Libertad. Que palabra tan bonita y evocadora, un término que a menudo pronuncio cuando me preguntan qué es lo que más me ha conseguido enganchar de Madrid. Mi respuesta casi siempre la conforman ocho letras: “Libertad”. La sensación de poder estar caminando sin rumbo y sin que se me termine el mapa de rincones y zonas a explorar hacen que en Madrid me sienta libre las 24 horas del día. No obstante, en el secreto de hoy descubriremos que esto no siempre ha sido así y que, no mucho tiempo atrás, sus ciudadanos pasaban las noches encerados, como un rebaño en su redil, presos en su propia ciudad.
La existencia de un Madrid amurallado fue una de las revelaciones históricas que más me sorprendieron cuando empecé a profundizar en el pasado de esta ciudad. Cuesta imaginar que esta convulsa metrópoli que hoy crece sin complejos, hace no tanto viviera incómoda, bajo la ineludible presencia de un muro. Un legado pétreo que terminó por sucumbir ante el desarrollo imparable de la ciudad pero que aún se puede apreciar en pequeños vestigios como éste.
Habrá tiempo para profundizar en el origen y motivo de este hecho. La realidad es que los ojos de Madrid vieron, con atención, el levantamiento sucesivo de cinco murallas distintas. Las primeras nacieron con un propósito defensivo mientras que las últimas tenían un objetivo diferente, financiero. Para controlar las mercancías que se adentraban a la Villa y Corte y que de este modo nada, ni nadie, se librasen de pagar los impuestos. Con este fin nace la última de estas cercas, la de Felipe IV, que se levantó en 1625. Lo más llamativo de todo es que permaneció en pie hasta hace relativamente poco, 1868. Un hecho que sostuvo e impidió el crecimiento lógico de Madrid mientras que provocaba el hacinamiento de sus habitantes.
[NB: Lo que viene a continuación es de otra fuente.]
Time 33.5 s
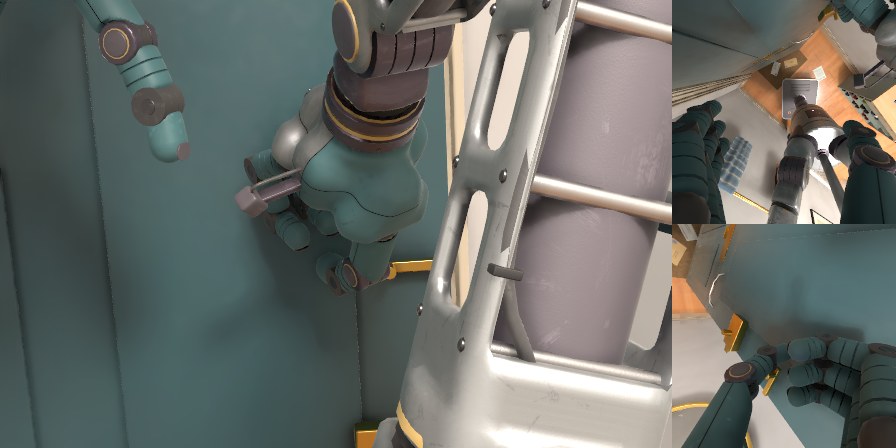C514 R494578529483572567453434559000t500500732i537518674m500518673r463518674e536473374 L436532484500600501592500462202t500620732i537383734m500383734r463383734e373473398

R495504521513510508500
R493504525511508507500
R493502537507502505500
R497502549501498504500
Aquel muro de ladrillo, argamasa y tierra tenía un perímetro de 13 kilómetros y contaba con cinco Puertas Reales (donde se efectuaba el pago de las mercancías). El nombre de algunas seguro que os suenan: Puerta de Segovia, Puerta de Toledo, Puerta de Atocha, Puerta de Bilbao o de los Pozos de Nieve y por último la Puerta de Alcalá. Junto a estas convivían también catorce portillos de menos importancia. En esta imagen podéis observar los límites de aquella ciudad.
Lo que más me llama la atención es que aquel Madrid asfixiado tenía horarios. Las Puertas Reales cerraban durante el invierno a las diez de la noche y en verano una hora más tarde, a las once. Sólo era posible la entrada o salida para situaciones especiales y custodiando estos accesos se encontraba un gremio de trabajadores ya extinto, los portazgueros. Por lo tanto desde la hora del cierre hasta primera hora de la mañana Madrid se convertía en una enorme jaula para sus habitantes.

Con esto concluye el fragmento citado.